The *C*_{P} results are given in Table 3. As explained above, the *C*_{P} statistic cannot be used with two-point response scales. For all other conditions Table 3 gives the means, standard deviations, and rejection rates of the highest *C*_{P} among the 15 bivariate tests that are conducted with each dataset. To guard against inflation of the family–wise error rate, the level of significance is adjusted to 5% / 15 = 0.33%.

The rejection rates for the baseline model vary between 4.4% and 5.5%, and for the two–factor model between 3.5% and 6.0%, which is reasonably close to the significance level of 5%. The one–factor model is almost always rejected in conditions with sample sizes of 500 and 1,000. However, in the small sample conditions rejection rates are only 67.0% and 53.9%.

### 3.4. The *C*_{W} Fit Statistic

For the purpose of comparison, Table 4 gives the *C*_{W} results after analysing all data sets with the robust WLS method of estimation. The one-factor model is almost always rejected. The rejection rates for the two-factor model vary between 3.9% and 6.4%.

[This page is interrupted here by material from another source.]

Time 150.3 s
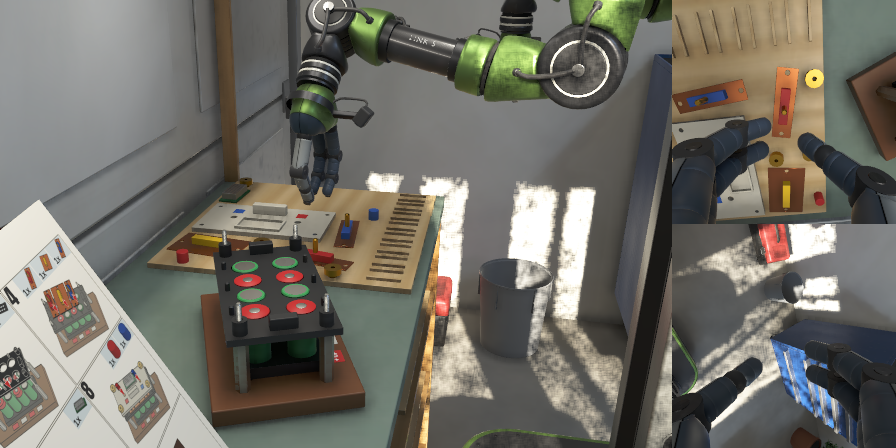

The *C*_{W} results with the two-factor model are somewhat better (closer to 5% rejection rates) than the *C*_{M} results. The *C*_{W} results are about similar to the *C*_{P} results, except for the rejection rates of the one-factor model in small sample size conditions, in which the *C*_{W} statistic seems to have more power.

## 4. Discussion

We proposed three new statistics for goodness of overall fit of models that are fitted through the pairwise maximum likelihood (PML) method. With the *C*_{F} statistic we test the difference between the model–implied proportions of multivariate response patterns and the observed proportions of multivariate response patterns. With the *C*_{M} statistic we test the difference between model–implied proportions of multivariate response patterns and the proportions of response patterns that are implied by the assumption of underlying multivariate normally distributed continuous variables. With the *C*_{P} statistic we test the difference between model–implied proportions of bivariate response patterns and observed proportions of bivariate response patterns.

The *C*_{F} statistic appeared unsuitable for the evaluation of model fit. The performance of the *C*_{M} statistic was good, although the rejection rates for the two factor model were consistently a little too high (varying between 6.8% and 9.6% instead of 5%). The *C*_{P} statistic showed the best results with rejection rates close to the expected values (around 5% for models that should fit, and close to 100% for models that should not fit), except for relatively small sample sizes of 200 with which the rejection rates for the wrong one–factor model were substantially too low. For all fit statistics, we only reported results of testing at the 5% level of significance, as the results at the 1% level of significance were very similar.

As an aside, we note that in the condition with four response options and sample size 500, we have reported the results of a second drawing of 1,000 datasets. The first drawing produced by chance unexpected low *C*_{P} rejection rates for the baseline model (i.e., 0.032 with a confidence interval of 0.021–0.043) and one–factor model (i.e., 0.035 with a confidence interval of 0.025–0.046) that did not seem representative. No other statistics were affected.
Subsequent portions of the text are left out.